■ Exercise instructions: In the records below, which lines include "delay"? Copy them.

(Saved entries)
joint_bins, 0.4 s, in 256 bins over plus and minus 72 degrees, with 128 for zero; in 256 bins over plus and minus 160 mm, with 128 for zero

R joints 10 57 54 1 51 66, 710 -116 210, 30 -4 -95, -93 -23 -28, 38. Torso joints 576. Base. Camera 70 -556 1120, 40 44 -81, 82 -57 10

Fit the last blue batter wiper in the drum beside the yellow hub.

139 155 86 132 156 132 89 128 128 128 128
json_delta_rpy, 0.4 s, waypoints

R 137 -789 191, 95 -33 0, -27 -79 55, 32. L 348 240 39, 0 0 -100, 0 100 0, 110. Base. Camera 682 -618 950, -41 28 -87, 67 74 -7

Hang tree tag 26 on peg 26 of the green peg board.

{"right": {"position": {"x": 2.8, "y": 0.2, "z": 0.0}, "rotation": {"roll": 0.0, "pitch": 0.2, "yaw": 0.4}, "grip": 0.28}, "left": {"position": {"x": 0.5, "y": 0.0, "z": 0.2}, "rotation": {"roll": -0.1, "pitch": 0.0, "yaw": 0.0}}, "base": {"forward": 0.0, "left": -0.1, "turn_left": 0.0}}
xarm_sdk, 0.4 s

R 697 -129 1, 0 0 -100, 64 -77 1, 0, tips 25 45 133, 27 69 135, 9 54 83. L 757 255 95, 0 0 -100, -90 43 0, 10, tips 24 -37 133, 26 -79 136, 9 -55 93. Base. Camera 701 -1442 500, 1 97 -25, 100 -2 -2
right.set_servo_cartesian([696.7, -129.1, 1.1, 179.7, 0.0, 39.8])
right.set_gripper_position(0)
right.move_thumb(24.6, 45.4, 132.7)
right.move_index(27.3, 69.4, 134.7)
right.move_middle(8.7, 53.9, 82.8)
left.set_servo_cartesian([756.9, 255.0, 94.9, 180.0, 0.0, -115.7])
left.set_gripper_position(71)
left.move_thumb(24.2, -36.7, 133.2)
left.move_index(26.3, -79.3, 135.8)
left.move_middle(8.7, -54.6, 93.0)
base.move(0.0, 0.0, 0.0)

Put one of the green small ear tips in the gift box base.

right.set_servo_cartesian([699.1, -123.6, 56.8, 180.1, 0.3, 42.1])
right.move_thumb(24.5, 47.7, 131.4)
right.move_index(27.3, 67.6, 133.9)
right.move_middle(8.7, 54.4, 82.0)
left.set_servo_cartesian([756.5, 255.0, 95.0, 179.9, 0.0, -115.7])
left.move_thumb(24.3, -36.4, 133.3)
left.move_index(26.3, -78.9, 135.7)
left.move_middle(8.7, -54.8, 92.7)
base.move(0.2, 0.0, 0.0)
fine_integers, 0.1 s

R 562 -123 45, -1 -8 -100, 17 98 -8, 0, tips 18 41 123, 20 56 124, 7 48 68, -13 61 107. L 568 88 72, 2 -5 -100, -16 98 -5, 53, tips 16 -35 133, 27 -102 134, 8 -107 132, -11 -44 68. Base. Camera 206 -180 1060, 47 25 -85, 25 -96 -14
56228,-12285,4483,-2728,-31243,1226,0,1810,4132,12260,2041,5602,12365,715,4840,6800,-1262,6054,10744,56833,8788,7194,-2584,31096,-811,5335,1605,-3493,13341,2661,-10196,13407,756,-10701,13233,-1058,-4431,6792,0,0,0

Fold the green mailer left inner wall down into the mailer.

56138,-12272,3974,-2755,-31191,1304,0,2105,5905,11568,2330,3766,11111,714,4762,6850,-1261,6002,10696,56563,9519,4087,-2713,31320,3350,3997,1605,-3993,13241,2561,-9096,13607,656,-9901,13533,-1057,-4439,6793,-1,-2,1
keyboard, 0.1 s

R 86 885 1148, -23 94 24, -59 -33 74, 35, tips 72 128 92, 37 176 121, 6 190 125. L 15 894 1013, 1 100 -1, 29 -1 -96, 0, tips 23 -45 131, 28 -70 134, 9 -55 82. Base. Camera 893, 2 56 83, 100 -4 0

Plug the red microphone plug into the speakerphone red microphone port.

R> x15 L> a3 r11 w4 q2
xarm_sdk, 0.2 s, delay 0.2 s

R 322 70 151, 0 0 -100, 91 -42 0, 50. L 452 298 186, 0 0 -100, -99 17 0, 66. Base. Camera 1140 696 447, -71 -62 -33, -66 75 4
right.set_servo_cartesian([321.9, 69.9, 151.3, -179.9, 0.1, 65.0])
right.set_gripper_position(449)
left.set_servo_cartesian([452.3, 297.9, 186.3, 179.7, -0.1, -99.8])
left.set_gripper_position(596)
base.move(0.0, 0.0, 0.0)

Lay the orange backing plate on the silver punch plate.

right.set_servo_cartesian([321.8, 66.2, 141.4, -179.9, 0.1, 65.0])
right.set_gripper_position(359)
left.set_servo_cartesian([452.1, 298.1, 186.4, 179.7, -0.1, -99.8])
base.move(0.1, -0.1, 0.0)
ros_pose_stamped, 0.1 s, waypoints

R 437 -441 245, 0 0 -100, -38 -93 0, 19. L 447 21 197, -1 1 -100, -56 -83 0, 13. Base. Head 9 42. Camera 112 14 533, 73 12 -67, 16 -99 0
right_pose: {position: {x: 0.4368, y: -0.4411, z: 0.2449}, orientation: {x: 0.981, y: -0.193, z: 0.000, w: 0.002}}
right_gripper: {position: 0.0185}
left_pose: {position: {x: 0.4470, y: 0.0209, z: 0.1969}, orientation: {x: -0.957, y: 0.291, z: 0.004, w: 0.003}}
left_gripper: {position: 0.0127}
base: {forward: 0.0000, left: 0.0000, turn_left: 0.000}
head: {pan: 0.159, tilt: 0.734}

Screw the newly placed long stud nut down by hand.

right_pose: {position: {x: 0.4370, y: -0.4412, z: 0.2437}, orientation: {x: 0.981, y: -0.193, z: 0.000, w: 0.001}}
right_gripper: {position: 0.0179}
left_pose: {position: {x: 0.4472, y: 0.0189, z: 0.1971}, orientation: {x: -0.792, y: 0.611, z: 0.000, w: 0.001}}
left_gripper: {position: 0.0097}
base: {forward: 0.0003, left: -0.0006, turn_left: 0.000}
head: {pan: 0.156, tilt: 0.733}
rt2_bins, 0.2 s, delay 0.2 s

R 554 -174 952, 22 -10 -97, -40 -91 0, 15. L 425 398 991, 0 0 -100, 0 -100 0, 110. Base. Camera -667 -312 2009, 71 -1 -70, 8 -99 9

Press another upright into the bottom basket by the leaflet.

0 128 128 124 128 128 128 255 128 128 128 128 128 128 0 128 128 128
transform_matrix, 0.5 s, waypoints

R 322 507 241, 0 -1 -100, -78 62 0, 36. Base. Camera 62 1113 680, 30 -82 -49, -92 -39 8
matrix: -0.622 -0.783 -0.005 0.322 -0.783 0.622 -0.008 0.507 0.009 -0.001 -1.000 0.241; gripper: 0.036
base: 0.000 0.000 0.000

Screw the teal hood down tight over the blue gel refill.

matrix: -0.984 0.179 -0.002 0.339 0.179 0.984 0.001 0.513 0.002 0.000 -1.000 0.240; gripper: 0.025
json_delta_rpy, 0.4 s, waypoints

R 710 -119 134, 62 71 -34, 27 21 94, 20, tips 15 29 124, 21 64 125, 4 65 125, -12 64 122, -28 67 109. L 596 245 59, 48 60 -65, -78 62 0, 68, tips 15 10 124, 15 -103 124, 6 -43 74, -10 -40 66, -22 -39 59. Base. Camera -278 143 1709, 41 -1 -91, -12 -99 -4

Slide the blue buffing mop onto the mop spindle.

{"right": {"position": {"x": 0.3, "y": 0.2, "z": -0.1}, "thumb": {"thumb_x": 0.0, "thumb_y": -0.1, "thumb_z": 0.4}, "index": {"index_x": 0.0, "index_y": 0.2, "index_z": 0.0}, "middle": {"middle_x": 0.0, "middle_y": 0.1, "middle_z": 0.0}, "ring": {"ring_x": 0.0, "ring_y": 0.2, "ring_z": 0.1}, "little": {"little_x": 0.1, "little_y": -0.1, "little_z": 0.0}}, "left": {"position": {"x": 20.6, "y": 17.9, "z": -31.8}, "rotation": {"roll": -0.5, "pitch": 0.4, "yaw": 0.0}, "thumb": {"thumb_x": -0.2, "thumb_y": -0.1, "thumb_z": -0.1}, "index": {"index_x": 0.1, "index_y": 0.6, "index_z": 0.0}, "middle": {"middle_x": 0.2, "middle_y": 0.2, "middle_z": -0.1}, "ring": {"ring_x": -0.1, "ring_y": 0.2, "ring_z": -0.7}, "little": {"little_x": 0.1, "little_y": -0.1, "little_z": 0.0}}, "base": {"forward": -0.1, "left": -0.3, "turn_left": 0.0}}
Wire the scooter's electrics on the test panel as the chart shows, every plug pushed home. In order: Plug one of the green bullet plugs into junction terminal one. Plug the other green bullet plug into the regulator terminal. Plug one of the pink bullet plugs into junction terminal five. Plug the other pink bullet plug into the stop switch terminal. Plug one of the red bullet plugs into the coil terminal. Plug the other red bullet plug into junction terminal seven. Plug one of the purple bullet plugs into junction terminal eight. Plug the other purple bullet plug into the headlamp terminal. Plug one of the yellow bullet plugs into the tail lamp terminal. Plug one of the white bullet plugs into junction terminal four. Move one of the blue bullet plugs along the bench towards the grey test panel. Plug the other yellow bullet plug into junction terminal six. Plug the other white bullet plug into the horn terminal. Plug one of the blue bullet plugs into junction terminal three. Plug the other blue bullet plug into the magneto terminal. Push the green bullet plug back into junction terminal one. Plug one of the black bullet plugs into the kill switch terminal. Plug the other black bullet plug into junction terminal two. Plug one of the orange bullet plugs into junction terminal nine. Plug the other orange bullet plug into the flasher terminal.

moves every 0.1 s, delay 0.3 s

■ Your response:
xarm_sdk, 0.2 s, delay 0.2 s
rt2_bins, 0.2 s, delay 0.2 s
moves every 0.1 s, delay 0.3 s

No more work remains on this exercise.